Por supuesto, esto significa que B nunca llega a A. Si B llegara realmente a A, entonces ya no tendríamos un triángulo. La tangente y la cuerda son iguales sólo cuando ambas son iguales a cero, y son iguales a cero cuando el intervalo entre A y B es cero. Pero el ángulo de 90º en ABD impide que esto pase. Cuando ese ángulo está en 90º, la tangente debe ser mayor que la cuerda. Por lo tanto la cuerda no puede ser cero. Si la cuerda es cero, entonces la tangente y la cuerda son iguales: por lo tanto la cuerda no es cero. Para ponerlo en una forma más típica de demostración:

1) Si la cuerda AB es cero, la tangente AD también es cero.
2) 0 = 0
3) Si AB = AD, el ángulo ABD debe ser menor de 90º.
4) El ángulo ABD no puede ser menor de 90º
QED: AB no es igual a AD; AB no es cero.

De hecho, esta es precisamente la razón por la que podemos hacer cálculos en el "intervalo final" de Newton, o en el límite. Si todas las variables fueran cero o iguales, no podríamos esperar calcular nada. Newton, poco después de demostrar estos lemas, usó una ecuación del verseno en el intervalo final, y no podría haberlo hecho si sus variables se hicieran cero o iguales. Del mismo modo, el cálculo, no importa como se derive o se use, no puede funcionar en el límite si todas las variables o funciones fueran cero o iguales en el límite.

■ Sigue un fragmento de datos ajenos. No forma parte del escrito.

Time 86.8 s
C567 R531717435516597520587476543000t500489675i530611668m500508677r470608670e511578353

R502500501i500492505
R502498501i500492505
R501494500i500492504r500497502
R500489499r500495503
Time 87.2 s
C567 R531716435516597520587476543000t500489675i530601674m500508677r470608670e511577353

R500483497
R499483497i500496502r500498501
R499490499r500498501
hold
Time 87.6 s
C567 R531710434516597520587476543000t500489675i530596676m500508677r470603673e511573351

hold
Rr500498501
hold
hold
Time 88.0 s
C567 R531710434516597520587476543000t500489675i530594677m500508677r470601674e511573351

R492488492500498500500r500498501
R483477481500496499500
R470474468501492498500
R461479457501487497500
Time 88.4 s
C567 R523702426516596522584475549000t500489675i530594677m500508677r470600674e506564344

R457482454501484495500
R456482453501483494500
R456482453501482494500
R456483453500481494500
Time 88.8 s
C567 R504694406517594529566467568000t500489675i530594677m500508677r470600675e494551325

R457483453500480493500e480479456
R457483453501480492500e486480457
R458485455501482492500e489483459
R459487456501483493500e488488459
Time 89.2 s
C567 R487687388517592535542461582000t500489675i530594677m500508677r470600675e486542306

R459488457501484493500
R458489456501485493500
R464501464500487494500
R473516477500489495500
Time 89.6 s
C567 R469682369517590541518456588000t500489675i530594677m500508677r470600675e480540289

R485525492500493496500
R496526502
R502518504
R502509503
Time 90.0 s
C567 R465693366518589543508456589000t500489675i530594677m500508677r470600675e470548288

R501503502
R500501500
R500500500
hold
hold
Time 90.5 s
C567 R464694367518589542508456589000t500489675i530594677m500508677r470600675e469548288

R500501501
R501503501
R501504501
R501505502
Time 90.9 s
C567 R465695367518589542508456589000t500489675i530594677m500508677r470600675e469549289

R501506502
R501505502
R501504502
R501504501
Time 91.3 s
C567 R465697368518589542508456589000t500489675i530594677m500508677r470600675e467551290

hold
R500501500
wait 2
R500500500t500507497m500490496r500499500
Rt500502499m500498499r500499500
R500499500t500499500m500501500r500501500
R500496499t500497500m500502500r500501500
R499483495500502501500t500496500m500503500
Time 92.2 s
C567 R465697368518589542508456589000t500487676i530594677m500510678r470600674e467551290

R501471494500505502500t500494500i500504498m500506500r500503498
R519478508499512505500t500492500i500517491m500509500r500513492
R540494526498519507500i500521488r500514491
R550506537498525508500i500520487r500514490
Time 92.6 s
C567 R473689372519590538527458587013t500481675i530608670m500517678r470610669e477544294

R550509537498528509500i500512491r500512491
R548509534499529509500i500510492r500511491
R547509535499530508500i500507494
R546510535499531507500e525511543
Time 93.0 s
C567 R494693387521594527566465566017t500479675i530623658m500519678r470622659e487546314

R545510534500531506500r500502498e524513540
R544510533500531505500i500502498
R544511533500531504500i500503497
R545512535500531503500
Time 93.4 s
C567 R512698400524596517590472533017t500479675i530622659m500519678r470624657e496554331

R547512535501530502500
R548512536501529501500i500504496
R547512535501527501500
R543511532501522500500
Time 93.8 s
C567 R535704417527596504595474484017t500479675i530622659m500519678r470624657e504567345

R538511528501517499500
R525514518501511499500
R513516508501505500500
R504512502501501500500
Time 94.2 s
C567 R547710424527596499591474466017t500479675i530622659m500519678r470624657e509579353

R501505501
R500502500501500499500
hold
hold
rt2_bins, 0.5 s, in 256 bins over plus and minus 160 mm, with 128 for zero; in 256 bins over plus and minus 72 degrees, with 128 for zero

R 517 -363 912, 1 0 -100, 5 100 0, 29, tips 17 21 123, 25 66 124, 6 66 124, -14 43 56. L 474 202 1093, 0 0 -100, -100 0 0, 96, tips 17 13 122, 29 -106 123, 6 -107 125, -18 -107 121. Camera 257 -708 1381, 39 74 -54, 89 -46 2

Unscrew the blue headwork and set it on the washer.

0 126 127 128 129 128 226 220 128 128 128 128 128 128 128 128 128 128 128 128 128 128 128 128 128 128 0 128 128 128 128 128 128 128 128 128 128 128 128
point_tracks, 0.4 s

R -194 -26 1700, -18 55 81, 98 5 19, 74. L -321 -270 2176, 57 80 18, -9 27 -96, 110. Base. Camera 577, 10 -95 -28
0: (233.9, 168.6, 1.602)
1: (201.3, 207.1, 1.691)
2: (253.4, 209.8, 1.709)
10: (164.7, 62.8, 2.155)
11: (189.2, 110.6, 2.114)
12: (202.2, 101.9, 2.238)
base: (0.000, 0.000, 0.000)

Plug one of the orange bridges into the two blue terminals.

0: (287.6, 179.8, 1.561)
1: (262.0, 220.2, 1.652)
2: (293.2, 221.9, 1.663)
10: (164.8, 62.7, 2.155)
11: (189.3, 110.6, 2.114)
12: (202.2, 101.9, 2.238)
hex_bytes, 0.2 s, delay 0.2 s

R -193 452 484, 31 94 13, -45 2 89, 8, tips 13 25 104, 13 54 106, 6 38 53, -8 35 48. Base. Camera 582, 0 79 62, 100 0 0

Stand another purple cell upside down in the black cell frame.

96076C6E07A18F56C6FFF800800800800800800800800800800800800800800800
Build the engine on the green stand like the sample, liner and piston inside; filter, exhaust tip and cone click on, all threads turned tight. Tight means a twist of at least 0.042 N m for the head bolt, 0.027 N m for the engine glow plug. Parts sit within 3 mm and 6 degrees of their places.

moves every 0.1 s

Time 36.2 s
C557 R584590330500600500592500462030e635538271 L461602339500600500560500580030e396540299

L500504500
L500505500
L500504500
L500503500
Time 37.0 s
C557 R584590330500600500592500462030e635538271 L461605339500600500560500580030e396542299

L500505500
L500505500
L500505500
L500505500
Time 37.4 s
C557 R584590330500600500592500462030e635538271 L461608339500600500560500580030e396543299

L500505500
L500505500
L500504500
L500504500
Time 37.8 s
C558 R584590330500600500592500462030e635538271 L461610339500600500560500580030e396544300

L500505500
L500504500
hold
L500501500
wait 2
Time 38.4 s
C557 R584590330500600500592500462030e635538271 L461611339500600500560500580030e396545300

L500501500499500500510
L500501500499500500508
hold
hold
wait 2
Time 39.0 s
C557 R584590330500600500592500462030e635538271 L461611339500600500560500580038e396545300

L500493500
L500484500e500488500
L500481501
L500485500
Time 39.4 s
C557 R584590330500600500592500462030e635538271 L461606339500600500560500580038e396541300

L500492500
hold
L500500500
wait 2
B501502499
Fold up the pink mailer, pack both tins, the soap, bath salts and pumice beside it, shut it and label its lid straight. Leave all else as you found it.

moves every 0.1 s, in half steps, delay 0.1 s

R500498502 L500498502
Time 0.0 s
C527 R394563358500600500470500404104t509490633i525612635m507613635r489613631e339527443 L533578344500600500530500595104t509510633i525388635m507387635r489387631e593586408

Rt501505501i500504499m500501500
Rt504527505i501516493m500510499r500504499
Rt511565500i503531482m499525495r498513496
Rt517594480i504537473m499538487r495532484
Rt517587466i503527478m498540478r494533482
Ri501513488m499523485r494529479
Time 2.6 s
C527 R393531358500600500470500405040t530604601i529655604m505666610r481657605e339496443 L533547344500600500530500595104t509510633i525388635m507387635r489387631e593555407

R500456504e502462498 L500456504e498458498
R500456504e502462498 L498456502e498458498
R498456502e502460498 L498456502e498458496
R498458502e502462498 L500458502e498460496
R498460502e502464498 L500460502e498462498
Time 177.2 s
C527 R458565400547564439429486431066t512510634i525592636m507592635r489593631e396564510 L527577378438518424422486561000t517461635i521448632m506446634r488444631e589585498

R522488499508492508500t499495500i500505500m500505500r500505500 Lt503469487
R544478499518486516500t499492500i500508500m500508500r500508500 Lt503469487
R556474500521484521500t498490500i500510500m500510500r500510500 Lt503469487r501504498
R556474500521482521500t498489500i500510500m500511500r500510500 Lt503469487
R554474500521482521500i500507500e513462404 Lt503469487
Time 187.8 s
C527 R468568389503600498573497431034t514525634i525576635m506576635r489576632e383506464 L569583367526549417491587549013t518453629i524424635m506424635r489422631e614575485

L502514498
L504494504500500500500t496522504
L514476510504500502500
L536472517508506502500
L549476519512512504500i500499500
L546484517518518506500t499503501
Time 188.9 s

Algunos dirán que mi declaración de que B nunca alcanza a A es como las paradojas de Zenón. ¿Estoy diciendo que Aquiles nunca llega a la meta? No, por supuesto que no. El diagrama de arriba no es equivalente a un simple diagrama de movimiento. B no se está moviendo hacia A del mismo modo que Aquiles se acerca a la meta, y eso no tiene nada que ver con la curvatura. Tiene que ver con la variable de tiempo que está implícita. Si hacemos un diagrama de Aquiles acercándose a la meta, el intervalo de tiempo no se encoge a medida que se acerca a la meta. El intervalo de tiempo es constante. Pinta el movimiento de Aquiles en una gráfica x/t y verás lo que digo. Todas las cajitas del eje t son del mismo ancho. O sal a la pista con Aquiles y cronométralo a medida que se acerca a la línea de meta. Tu reloj sigue adelante y avanza al mismo ritmo si lo ves a 100 metros de la línea de meta que si lo ves a un centímetro.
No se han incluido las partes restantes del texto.